Stabilimenti balneari contro Mare Libero: in Italia infuria la battaglia per le spiagge

Per la prima volta nella storia italiana gli operatori dei lidi scioperano e un’iniziativa popolare chiede la riduzione del numero di sdraio e ombrelloni. Alcuni temono il loro privilegio, altri sperano in più spiagge libere.

“Ridateci le spiagge!” è lo slogan del movimento “Mare Libero” che dal 2019 si batte per più spiagge libere lungo le coste italiane.
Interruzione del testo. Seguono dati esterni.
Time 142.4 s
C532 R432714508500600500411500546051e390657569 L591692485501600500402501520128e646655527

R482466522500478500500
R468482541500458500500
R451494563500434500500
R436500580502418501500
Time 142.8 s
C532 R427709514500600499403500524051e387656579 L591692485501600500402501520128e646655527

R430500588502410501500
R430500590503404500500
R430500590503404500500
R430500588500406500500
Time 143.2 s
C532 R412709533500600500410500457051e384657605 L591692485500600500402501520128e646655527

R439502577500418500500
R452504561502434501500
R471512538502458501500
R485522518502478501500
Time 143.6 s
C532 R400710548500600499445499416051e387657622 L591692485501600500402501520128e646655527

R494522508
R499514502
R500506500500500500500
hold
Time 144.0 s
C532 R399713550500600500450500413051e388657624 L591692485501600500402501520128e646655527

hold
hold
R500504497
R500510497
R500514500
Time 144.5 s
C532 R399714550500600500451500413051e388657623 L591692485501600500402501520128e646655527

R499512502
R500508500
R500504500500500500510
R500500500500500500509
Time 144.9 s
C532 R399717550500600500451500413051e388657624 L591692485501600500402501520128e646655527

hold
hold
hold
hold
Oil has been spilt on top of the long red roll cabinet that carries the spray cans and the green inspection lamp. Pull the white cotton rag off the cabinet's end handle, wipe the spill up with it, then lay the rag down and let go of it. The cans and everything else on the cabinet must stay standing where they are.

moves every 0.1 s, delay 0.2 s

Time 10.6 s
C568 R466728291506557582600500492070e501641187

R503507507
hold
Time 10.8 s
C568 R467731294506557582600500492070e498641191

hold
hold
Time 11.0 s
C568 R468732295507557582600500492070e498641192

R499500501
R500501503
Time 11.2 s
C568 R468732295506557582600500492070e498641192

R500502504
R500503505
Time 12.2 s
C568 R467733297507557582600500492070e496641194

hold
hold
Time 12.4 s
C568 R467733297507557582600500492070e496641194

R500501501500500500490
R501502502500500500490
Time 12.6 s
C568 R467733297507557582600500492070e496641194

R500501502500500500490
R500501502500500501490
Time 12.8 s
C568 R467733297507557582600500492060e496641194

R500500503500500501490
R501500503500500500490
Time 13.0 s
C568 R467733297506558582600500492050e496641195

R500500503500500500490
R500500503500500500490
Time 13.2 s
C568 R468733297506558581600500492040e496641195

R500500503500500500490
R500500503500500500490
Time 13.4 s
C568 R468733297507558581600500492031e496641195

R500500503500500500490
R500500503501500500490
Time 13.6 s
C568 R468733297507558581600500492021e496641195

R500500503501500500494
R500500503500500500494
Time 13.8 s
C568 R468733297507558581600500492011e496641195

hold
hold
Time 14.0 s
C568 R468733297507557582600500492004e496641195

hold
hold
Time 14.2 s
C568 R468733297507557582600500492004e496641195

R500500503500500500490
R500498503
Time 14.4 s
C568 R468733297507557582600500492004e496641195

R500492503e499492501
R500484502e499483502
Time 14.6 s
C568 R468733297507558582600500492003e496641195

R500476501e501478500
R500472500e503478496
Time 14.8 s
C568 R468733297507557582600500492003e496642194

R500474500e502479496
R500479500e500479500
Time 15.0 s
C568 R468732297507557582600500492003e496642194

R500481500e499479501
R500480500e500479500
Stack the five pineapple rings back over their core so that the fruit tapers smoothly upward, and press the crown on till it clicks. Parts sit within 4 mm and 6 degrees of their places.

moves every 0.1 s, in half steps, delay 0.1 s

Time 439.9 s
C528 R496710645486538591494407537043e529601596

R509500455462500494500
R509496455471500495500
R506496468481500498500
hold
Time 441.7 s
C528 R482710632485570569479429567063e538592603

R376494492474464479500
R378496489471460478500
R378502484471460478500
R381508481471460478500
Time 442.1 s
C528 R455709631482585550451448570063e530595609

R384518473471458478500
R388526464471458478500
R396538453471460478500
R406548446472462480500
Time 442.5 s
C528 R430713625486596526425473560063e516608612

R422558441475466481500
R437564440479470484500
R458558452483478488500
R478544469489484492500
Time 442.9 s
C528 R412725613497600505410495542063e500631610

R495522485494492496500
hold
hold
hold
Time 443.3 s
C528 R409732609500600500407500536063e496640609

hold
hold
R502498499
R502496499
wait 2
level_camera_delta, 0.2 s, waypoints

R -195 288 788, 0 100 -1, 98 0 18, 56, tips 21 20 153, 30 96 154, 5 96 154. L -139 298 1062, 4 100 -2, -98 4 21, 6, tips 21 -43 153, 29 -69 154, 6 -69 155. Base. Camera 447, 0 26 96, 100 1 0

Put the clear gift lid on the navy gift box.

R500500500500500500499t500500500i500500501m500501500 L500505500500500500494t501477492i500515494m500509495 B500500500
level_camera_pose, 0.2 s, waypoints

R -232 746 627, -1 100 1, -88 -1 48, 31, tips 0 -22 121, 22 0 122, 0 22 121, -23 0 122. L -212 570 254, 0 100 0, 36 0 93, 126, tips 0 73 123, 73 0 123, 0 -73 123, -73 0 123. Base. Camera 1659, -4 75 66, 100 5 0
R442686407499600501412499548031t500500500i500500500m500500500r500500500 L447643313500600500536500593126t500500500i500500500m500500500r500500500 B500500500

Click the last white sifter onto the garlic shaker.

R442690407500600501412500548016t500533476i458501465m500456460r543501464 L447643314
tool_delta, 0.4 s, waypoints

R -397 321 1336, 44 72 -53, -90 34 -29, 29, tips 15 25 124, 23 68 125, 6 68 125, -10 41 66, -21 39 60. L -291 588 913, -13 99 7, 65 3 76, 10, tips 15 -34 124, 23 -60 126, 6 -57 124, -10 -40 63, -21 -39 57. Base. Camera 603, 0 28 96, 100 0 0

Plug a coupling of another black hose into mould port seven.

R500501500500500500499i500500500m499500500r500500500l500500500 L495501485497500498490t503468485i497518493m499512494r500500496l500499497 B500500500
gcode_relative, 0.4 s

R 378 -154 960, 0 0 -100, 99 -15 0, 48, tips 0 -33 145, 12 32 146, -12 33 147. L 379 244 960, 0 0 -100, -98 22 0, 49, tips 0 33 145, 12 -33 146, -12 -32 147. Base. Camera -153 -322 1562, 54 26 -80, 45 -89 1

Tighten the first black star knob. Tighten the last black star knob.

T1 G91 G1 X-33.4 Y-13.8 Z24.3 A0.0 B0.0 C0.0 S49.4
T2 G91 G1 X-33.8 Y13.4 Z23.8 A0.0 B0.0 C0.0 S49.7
Durante la campagna di quest’anno “La Tempesta su Battigia” (un gioco di parole sulla Bastiglia, Battigia significa la striscia di spiaggia proprio accanto al acqua), che si svolge sempre il 14 luglio, sulle spiagge del Veneto, della Liguria, della Toscana, del Lazio e della Campania occupata. Sono in corso proteste contro l’occupazione delle spiagge lungo la costa, di cui il 69 per cento è occupato da stabilimenti balneari, come ha recentemente confermato il geologo Mario Tosi.

In passato gli operatori del Lido hanno ignorato le proteste. Quest’anno hanno risposto. Il 9 agosto hanno scioperato per la prima volta nella storia del loro sindacato e hanno annunciato altri due scioperi il 19 e 28 agosto. Questa volta il tempo potrebbe già scorrere per gli operatori del Lido.

“È tipico italiano”, si lamenta una donna di mezza età nella località costiera di Zugli in Liguria. Recentemente è stata a Paraggi, vicino a Portofino, ha detto a ntv.de. Paragi è famosa per il suo mare cristallino e lei voleva nuotare lì. “Ma non c’era alcuna possibilità. La piccola spiaggia era piena di sedie a sdraio e proprio accanto era difficile entrare in acqua a causa delle scogliere.” Dovette camminare a lungo finché non scoprì un sentiero che conduceva al mare e alla spiaggia aperta.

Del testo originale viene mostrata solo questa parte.